In

Rothschild, Linda Preiss; Stein, Elias M.,Hypoelliptic differential operators and nilpotent groups, Acta Math. 137(1976), 247-320 (1977). ZBL0346.35030. PDF at archive.ymsc.tsinghua.edu.cn

they mentioned the free nilpotent Lie algebra $\mathfrak{R}_{F,s}$ in Part I, section 3, example 4. And they introduced $n_s$ and $m_s$ in Part II, section 7, where

- $n_s$ is the dimension of the free nilpotent Lie algebra $\mathfrak{R}_{F,s}$ of step $s$ on $n$ generators,
- $m_s$ is the dimension of the linear space spanned by all commutators of the vector fields $\{W_k\}_{k=1}^n$ ($n$ is the number of vector fields) of lengths $\leq s$ restricted to $\xi$.

I can understand $m_s$ easily but It's difficult to understand $n_s$ to me.

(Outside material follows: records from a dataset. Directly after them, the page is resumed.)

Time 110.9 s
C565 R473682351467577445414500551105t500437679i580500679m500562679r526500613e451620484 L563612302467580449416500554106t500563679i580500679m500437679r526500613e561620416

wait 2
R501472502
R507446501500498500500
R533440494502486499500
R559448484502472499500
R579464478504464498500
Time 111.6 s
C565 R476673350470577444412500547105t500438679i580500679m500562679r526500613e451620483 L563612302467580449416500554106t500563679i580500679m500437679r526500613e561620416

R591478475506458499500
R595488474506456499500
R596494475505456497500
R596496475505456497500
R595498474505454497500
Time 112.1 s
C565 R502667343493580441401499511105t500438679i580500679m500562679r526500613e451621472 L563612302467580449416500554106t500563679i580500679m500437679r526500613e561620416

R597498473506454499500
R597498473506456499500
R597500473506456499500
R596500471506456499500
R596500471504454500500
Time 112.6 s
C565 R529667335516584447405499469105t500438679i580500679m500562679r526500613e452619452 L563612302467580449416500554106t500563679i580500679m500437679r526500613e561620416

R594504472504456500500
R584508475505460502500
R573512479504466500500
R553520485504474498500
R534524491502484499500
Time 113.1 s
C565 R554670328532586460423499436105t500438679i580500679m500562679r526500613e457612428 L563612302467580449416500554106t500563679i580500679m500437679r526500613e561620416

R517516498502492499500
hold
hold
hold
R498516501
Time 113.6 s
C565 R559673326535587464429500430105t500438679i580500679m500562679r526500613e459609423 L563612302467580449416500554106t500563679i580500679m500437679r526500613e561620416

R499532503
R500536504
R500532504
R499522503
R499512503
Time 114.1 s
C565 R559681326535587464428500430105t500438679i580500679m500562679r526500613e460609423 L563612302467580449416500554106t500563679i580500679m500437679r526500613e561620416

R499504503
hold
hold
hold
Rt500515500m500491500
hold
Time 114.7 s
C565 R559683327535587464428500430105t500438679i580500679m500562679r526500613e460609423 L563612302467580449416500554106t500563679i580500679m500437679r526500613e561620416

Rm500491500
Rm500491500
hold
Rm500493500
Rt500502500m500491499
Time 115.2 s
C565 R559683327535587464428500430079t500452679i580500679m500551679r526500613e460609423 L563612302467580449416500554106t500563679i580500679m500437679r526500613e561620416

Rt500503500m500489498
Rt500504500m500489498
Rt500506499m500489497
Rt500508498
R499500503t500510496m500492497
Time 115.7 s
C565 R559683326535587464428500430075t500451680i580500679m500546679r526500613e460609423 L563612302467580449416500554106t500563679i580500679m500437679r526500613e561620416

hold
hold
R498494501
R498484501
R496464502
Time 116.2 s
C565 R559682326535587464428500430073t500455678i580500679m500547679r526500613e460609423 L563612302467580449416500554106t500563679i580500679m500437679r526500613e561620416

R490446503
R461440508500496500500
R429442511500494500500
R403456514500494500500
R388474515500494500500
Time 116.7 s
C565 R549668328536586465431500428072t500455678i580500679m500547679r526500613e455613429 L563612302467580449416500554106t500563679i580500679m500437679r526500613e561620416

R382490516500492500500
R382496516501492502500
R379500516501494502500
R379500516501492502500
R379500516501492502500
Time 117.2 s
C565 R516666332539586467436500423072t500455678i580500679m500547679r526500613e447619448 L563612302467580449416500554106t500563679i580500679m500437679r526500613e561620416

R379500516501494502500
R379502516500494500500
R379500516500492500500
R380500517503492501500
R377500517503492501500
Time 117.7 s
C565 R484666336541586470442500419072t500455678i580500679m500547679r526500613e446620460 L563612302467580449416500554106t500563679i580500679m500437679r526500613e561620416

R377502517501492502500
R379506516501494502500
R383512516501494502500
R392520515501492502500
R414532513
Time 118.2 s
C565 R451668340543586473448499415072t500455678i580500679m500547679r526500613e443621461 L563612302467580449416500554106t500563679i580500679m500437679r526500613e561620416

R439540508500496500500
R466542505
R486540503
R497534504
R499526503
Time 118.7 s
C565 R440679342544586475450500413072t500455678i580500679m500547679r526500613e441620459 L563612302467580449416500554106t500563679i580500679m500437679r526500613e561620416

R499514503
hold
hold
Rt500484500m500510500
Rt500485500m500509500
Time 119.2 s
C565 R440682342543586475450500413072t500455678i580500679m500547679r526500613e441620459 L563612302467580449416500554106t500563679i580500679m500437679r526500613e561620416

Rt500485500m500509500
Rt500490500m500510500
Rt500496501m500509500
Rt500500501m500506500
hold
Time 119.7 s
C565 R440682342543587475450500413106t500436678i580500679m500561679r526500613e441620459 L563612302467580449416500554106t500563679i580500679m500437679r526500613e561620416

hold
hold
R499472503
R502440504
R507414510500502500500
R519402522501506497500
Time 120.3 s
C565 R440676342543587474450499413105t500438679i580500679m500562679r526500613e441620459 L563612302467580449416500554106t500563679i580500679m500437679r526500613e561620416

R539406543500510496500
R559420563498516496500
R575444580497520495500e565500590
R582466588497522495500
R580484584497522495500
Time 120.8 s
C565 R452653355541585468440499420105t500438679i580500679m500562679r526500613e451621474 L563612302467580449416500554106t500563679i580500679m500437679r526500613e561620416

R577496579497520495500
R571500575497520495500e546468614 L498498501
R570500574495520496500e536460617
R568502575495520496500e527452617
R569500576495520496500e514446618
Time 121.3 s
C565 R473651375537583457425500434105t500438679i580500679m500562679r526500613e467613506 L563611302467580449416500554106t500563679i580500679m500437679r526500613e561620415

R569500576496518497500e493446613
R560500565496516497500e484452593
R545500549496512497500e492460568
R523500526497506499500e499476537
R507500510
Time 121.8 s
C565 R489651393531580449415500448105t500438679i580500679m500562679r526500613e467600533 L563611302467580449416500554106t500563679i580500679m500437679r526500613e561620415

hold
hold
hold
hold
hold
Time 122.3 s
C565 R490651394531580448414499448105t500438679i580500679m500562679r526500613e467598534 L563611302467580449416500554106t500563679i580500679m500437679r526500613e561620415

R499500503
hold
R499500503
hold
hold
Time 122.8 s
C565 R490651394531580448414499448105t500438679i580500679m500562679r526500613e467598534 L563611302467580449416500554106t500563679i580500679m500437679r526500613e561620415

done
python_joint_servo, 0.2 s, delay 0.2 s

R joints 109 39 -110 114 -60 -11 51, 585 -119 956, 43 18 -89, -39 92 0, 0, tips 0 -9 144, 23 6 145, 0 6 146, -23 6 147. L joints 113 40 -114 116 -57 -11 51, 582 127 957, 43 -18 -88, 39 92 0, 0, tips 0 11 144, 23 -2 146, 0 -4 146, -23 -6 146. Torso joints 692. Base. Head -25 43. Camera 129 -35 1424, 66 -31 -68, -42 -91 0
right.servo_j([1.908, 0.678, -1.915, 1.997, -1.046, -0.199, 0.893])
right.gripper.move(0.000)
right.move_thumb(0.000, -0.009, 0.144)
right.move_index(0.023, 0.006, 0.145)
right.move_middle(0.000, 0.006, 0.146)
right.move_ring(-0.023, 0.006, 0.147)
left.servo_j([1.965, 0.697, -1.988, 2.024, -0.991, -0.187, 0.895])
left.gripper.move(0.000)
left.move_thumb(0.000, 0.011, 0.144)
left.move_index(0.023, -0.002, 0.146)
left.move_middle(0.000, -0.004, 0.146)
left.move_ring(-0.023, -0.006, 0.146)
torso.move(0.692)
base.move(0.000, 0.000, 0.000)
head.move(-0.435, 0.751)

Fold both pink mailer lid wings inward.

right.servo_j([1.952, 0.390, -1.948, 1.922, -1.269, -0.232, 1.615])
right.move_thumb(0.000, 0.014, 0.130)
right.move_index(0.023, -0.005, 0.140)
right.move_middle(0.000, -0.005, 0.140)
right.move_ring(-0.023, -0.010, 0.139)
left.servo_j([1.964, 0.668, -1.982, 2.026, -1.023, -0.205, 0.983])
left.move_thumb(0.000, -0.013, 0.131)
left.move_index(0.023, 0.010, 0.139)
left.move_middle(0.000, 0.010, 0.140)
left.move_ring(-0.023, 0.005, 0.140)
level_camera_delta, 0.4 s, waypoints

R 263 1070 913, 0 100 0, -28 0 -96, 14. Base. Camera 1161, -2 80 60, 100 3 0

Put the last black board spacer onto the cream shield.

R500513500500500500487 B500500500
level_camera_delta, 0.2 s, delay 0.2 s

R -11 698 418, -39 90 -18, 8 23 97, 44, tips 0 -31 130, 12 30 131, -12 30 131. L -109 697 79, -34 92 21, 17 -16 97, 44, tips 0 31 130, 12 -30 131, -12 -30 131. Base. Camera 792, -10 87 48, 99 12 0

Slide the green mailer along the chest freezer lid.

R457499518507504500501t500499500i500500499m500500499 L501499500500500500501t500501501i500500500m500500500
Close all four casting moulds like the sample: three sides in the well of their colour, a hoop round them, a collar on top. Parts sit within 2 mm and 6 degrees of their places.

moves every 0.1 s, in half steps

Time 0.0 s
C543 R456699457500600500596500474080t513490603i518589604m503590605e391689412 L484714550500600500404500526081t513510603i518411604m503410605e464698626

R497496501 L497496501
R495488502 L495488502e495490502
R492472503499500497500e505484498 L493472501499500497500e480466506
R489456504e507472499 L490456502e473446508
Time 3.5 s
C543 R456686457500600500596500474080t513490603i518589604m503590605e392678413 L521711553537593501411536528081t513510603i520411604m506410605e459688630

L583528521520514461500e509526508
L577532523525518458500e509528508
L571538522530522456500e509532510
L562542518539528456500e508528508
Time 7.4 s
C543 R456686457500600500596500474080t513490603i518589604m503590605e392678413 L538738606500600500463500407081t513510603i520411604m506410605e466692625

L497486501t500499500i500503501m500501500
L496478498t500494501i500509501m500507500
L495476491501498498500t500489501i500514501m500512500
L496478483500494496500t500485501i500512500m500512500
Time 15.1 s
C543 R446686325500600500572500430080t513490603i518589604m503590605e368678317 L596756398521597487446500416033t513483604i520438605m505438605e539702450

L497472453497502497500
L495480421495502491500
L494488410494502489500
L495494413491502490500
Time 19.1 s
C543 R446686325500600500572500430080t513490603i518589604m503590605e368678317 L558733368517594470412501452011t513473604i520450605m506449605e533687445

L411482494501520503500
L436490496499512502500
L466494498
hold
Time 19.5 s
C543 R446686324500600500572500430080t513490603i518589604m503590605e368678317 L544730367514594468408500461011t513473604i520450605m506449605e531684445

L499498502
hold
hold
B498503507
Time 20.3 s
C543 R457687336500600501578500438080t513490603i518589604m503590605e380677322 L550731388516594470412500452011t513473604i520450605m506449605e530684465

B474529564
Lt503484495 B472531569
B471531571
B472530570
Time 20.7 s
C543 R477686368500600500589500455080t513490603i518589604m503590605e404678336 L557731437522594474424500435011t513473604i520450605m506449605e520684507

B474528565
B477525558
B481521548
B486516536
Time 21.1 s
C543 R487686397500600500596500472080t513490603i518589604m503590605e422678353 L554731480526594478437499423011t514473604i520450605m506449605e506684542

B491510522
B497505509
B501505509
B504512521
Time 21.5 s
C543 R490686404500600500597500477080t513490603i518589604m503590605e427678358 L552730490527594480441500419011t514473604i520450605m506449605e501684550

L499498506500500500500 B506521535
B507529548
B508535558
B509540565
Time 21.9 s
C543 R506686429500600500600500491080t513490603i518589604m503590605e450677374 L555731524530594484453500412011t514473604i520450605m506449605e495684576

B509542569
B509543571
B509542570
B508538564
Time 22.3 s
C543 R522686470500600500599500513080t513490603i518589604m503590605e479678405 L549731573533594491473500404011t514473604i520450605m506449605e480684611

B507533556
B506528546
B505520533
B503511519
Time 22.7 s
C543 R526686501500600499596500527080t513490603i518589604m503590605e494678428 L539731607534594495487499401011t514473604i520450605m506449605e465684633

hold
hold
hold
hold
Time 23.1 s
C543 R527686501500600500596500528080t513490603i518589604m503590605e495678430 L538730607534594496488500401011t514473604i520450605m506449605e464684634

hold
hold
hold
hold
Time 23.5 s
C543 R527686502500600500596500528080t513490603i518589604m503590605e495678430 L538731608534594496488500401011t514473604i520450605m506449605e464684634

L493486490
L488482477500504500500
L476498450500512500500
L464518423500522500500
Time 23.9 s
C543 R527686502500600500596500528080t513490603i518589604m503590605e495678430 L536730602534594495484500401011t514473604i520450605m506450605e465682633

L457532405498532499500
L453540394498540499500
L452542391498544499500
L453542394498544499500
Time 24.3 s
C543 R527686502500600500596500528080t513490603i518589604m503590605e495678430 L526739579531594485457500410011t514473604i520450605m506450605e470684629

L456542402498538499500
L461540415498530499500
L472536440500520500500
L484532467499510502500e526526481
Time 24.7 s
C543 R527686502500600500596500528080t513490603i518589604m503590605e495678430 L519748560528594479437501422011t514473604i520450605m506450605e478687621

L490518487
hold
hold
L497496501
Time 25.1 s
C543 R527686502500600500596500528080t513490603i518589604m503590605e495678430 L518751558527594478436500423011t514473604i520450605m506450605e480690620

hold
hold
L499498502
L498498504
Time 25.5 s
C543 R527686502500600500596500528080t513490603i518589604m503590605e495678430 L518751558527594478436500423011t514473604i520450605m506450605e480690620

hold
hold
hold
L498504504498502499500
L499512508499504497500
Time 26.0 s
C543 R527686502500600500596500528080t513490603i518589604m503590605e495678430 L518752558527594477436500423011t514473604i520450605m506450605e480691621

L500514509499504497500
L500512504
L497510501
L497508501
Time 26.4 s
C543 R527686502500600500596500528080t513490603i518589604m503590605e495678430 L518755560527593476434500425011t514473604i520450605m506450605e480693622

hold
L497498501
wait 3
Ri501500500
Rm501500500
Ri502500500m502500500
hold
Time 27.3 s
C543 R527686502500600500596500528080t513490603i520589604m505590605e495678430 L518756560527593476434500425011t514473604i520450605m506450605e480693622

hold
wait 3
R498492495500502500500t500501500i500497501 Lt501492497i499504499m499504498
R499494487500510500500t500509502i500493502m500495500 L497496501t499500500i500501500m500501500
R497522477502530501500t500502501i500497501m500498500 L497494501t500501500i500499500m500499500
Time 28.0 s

I think I need some example for $n_s$. Consider the vector fields: $$X=(X_1,X_2)=(\partial_1,x_1\partial_2)$$ Its $m_1=1$ restricted to point $(0,x_2)$ and $m_1=2$ at others, while $m_2=2$ at any point in $\mathbb{R}^2$. What is $n_1$ and $n_2$ for this example? why?

And by the theorem 4 and introduction in this paper, if we lift the vector fields as $$\widetilde{X}=(\widetilde{X_1},\widetilde{X_2})=(\partial_1,x_1\partial_2+\partial_3)$$ then, $m_2=3$ and $m_2=n_2$. Why does $m_2=n_2$?

Thanks for your help!